The actual reason mysticism is said to transcend reality is because it arises from a specific part of the brain, perhaps predisposed in some genetic way, perhaps trained by meditation or aided by a certain way of life, interacting with an aspect of the Universe not detectable by the physical senses. It gives immediate insight not into the physical world but the world of life behind it, and the fundamental nature of mind. The unity of all living entities, the eternal nature of consciousness and its relation to the Cosmos are common traits of mystical experience, and the distant echoes of these reports are the ancient spiritual texts of mankind. The Sermon on the Mount, the Discourses of Buddha, the Vedas, Bhagavad Gita and Qu’ran can still move the heart more than all the centuries of critiques and denials which trailed in their wake, for the reason that they emanated from a deeper consciousness, via spiritual genius which committed its brain not to a pile of gold or the memorisation of truckloads of books, but an exploration of the inner world.

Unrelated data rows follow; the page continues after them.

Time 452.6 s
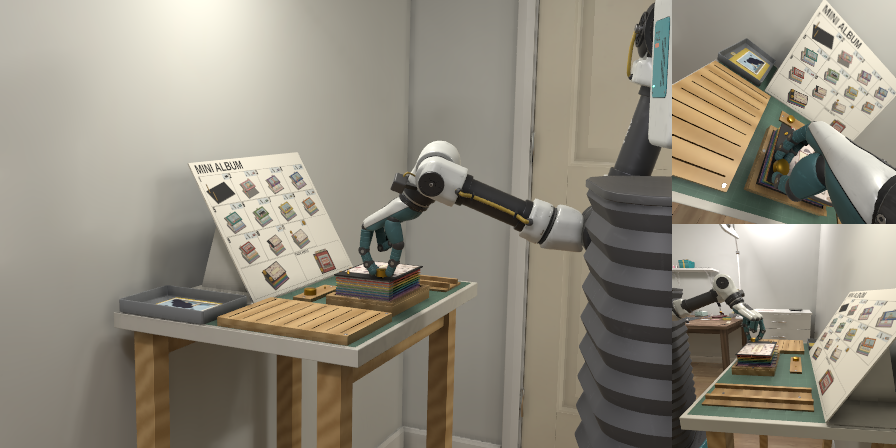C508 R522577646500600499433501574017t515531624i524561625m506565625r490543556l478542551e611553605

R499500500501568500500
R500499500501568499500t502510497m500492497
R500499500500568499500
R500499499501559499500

A similar quality can be found in the experience of genius, where ideas can arise in a flash as if out of nowhere, filling the mind with excitement and gratitude, in a brain somehow prepared and receptive. Genius is already close to mystical experience. But in mysticism the brain has risen one step further, sensing not only new ideas but the source from which they emerge. In other words, the journey begins away from the physical world, and toward the origin of consciousness itself, through the organ of the human brain. This is the true power behind an eloquence which outlasted empires and mighty civilisations. Not for nothing have some religions marked the crown of the head as a sacred point, depicting it in ancient paintings as emitting a halo of light, or adorning it with caps or turbans, or representing it with the thousand petalled white lotus of the ancient yoga treatises.

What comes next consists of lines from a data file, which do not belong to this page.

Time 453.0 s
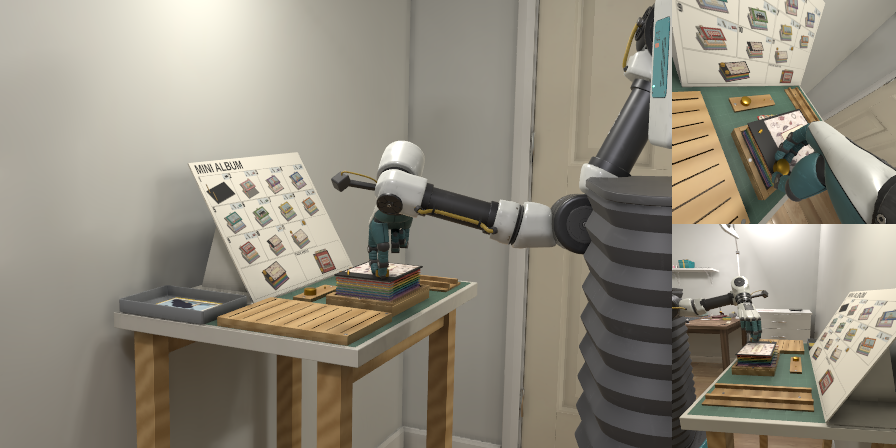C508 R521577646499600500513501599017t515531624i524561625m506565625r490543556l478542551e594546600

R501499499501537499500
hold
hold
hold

Further accenting the importance of the brain, mystical experience has been most common around the age of 33 – 40, the period at which the brain and nervous system mature. Jesus and Buddha are both said to have reached enlightenment at this age. Mohammed’s visions and revelations began at this time also. Gifted with this experience, it can hardly be surprising if an agrarian mind raised in humble surroundings at a time when it was supposed that the Earth was the centre of a modest Universe, might have felt he was face to face with God himself. The indescribable otherworldliness of this vision easily explains the cryptic phrase “the kingdom of Heaven is within.”

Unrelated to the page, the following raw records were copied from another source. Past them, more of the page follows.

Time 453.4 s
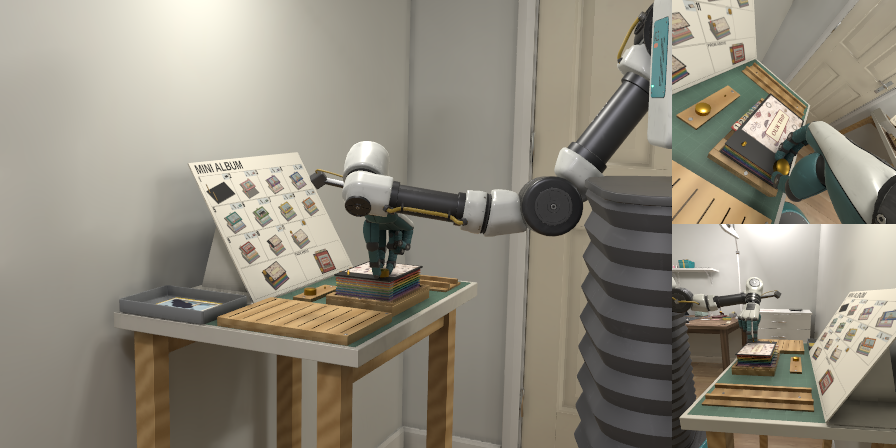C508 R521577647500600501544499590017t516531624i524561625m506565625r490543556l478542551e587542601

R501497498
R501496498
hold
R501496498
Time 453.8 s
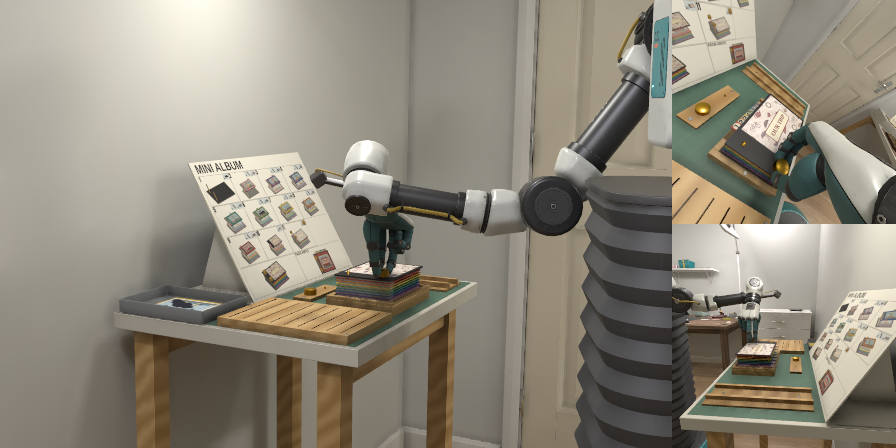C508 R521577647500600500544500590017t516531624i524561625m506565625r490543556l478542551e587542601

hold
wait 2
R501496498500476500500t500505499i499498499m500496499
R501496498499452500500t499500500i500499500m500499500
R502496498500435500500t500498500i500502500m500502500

It is for this reason mysticism has been held in such high regard in every culture and age. It is for this reason that even a single flash of mystical experience carries more impact than an entire lifetime spent in study. With such an illumination into the world of life from which our own self has somehow arisen, the personality is changed forever. These are the human experiences which launched the major religions of today; despite distortions, their sometimes fantastic interpretations, and the vicissitudes of the centuries, they form a cherished bulwark of hope for billions still drawn to their beauty. Instinctive recognition of our own evolutionary destiny is the reason why prophets are held to be beyond reproach, beyond criticism, and even sacred or divine, as they have been the rarest class of humans ever to walk the Earth.